Model | Pre-training | Params | RH | SSP | Contact |
UniRep | 18M | .527 | 58.4 | 21.9 | |
SeqVec | 93M | .545 | 62.1 | 29.0 | |
TAPE | 38M | .581 | 58.0 | 23.2 | |
LSTM biLM (S) | UR50/S | 28M | .558 | 60.4 | 24.1 |
LSTM biLM (L) | UR50/S | 113M | .574 | 62.4 | 27.8 |
Transformer-6 | UR50/S | 43M | .653 | 62.0 | 30.2 |
Transformer-12 | UR50/S | 85M | .639 | 65.4 | 37.7 |
Transformer-34 | UR100 | 670M | .599 | 64.3 | 32.7 |
Transformer-34 | UR50/S | 670M | .639 | 69.2 | 50.2 |
We evaluated our best performing model on the TAPE benchmark (Rao, et al. 2019), finding that our neural embeddings perform similarly to or better than alignment-based methods.

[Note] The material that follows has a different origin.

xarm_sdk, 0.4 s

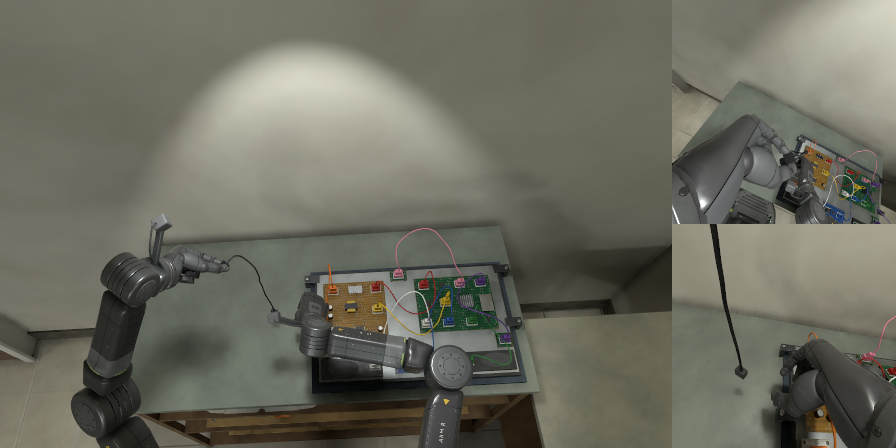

Model | SS3 | SS8 | Remote homology | Fluorescence | Stability | Contact |
ESM (best neural) | 0.82 | 0.67 | 0.33 | 0.68 | 0.71 | (0.61)* |
TAPE (best neural) | 0.75 | 0.59 | 0.26 | 0.68 | 0.73 | 0.4 |
TAPE (alignment) | 0.8 | 0.63 | 0.09 | N/A | N/A | 0.64 |
* Not comparable: ESM (bests neural) uses a linear projection on the features (the contact head available in the PyTorch version of TAPE), but the results from the TAPE paper use a ResNet head. See the previous table for a rigorous comparison of ESM and TAPE in a fair benchmarking setup.
If you find the model useful in your research, we ask that you cite the following paper:
@article{rives2019biological,
author={Rives, Alexander and Meier, Joshua and Sercu, Tom and Goyal, Siddharth and Lin, Zeming and Guo, Demi and Ott, Myle and Zitnick, C. Lawrence and Ma, Jerry and Fergus, Rob},
title={Biological Structure and Function Emerge from Scaling Unsupervised Learning to 250 Million Protein Sequences},
year={2019},
doi={10.1101/622803},
url={https://www.biorxiv.org/content/10.1101/622803v3},
journal={bioRxiv}
}
Additionally, much of this code hails from the excellent fairseq sequence modeling framework; we have released this standalone model to facilitate more lightweight and flexible usage. We encourage those who wish to pretrain protein language models from scratch to use fairseq.
This source code is licensed under the MIT license found in the LICENSE
file
in the root directory of this source tree.